How do we determine which slice of the input to place on which processor? We define a mapping between axes of our input and axes of our mesh. Call the two axes of our input: “input_rows” and “input_cols” and the two axes of our mesh “mesh_rows” and “mesh_cols”. If the mapping is empty, then we put X[:, :] on each processor, i.e., we copy X to each processor. If the mapping is {“input_rows”: “mesh_rows”}, then we put X[(r * n):(r * n + n), :] on the r-th processor, where n is the size that evenly divides the “input_rows” axis into a slice for each of the processors in the “mesh_rows” axis. If the dictionary is {“input_rows”: “mesh_rows”, “input_cols”: “mesh_cols”}, then we put X[(r * n):(r * n + n), (c * k):(c * k + k)] on the c-th processor, where k is the size that evenly divides the “input_cols” axis into a slice for each of the processors in the “mesh_cols” axis. In general, if an input axis is in the mapping it gets partitioned evenly over the corresponding mesh axis. Otherwise, all indices of that axis get included in the slice.

Let’s say we specify the mapping {“input_rows”: “mesh_rows”, “input_cols”: “mesh_cols”}, then a slice of shape [32/2, 256/4] = [16, 64] gets placed on each processor. We then execute the specified function in parallel on each processor’s slice. In this case, the elementwise ReLU gets applied in parallel to each slice. Finally, we stitch together the slices from each processor to get the final result.

To recap, in T5-style model parallelism, we:

  • Define a mesh (an array of processors) and a mapping between input axes and mesh axes

  • Place a slice of the input on each processor (which slice is placed on which processor is determined by the mesh and the mapping)

  • Run a specified function on each slice in parallel

More complicated functions

It’s fairly easy to see how ReLU gets parallelize in this way, but what about more complicated functions? For example, instead of ReLU, suppose we want to compute a sum of input over its “input_cols” axis in parallel. In this case, we produce 16x64 slices for each processor in the same way as described above. Then each processor applies the sum operation to its slice producing a vector of length 16. Here we arrange the shapes of each output on each processor just like our mesh:

16	16	16	16
16	16	16	16

We then need to apply another sum across processors on the reduced-out axis. That is we sum across the 4 columns in the mesh and we communicate the result to all the processors (this is the Allreduce collective communication primitive). Now, each processor in the same row of the mesh has a vector of length 16 with the same values. Any column can then be concatenated to get the correct output, which will be a vector of length 32 (I’m not sure of the logic for producing the correct output rather than an output of the same shape as the input but with a lot of duplicated data).

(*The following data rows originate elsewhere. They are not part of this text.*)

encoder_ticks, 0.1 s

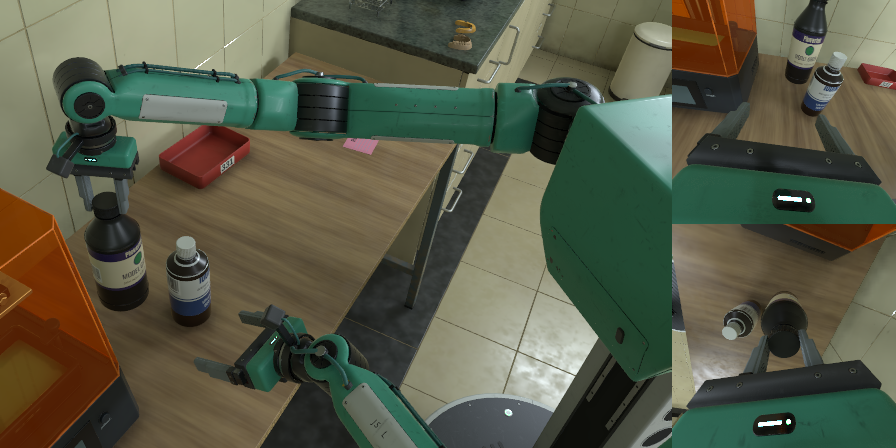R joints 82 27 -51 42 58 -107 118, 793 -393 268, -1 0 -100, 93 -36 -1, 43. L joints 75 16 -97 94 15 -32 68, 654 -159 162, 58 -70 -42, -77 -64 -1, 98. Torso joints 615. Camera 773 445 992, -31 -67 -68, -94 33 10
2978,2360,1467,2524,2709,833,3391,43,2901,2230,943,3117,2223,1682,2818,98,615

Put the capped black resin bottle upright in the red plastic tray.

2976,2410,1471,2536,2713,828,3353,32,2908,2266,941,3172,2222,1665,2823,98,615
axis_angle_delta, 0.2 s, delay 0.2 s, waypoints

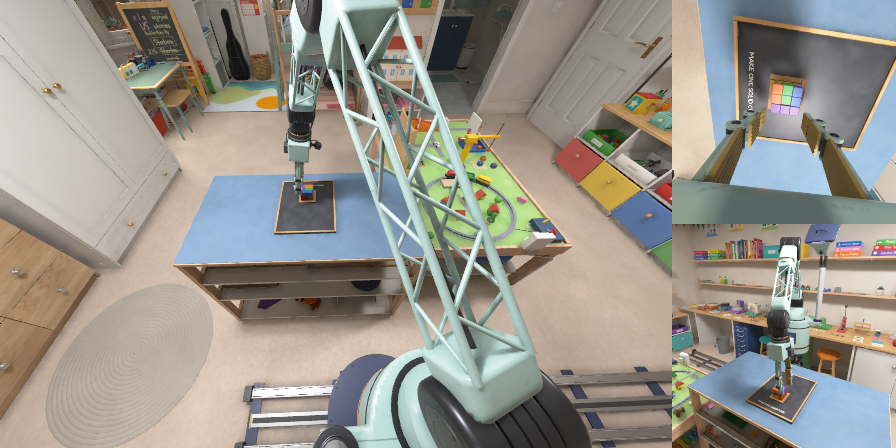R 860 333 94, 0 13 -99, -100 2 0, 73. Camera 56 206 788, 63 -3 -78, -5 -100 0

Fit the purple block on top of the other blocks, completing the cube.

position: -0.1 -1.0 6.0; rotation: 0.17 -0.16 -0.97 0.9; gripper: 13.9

With a combination of broadcasting, elementwise operations, and reductions (e.g., sum, mean, max, etc), we can define a lot of different functions, including Einstein Summation, which includes matrix multiplication as a special case.

Named arrays

A named array is like a NumPy array except that each axis has a name. We don’t require named arrays to implement this style of parallelism, but they’re natural to introduce in such an implementation and provide a lot of benefits. In fact, they’re useful beyond just defining functions to be parallelized. For example, see the discussion from this post on broadcasting: “While the rule for broadcasting named axes might seem like an arbitrary extension of the NumPy model, it is actually consistent with it. Broadcasting first looks for pairs of dimensions it considers as equivalent in both operands. For all matched pairs, it asserts that both sizes are equal or one of them is 1. All unpaired dimensions are carried over to the result. Now, in the positional world the way NumPy broadcasting chooses to form the pairs is by right-aligning the shapes. But our axes are named, so there is a straightforward way of finding equivalent axes: just check their names for equality!”



I also think it was used to train mT5 (“The model architecture and training procedure that we use for mT5 closely follows that of T5.” Xue et al 2021a) and ByT5 (“The design stays relatively close to mT5 …” Xue et al 2021b).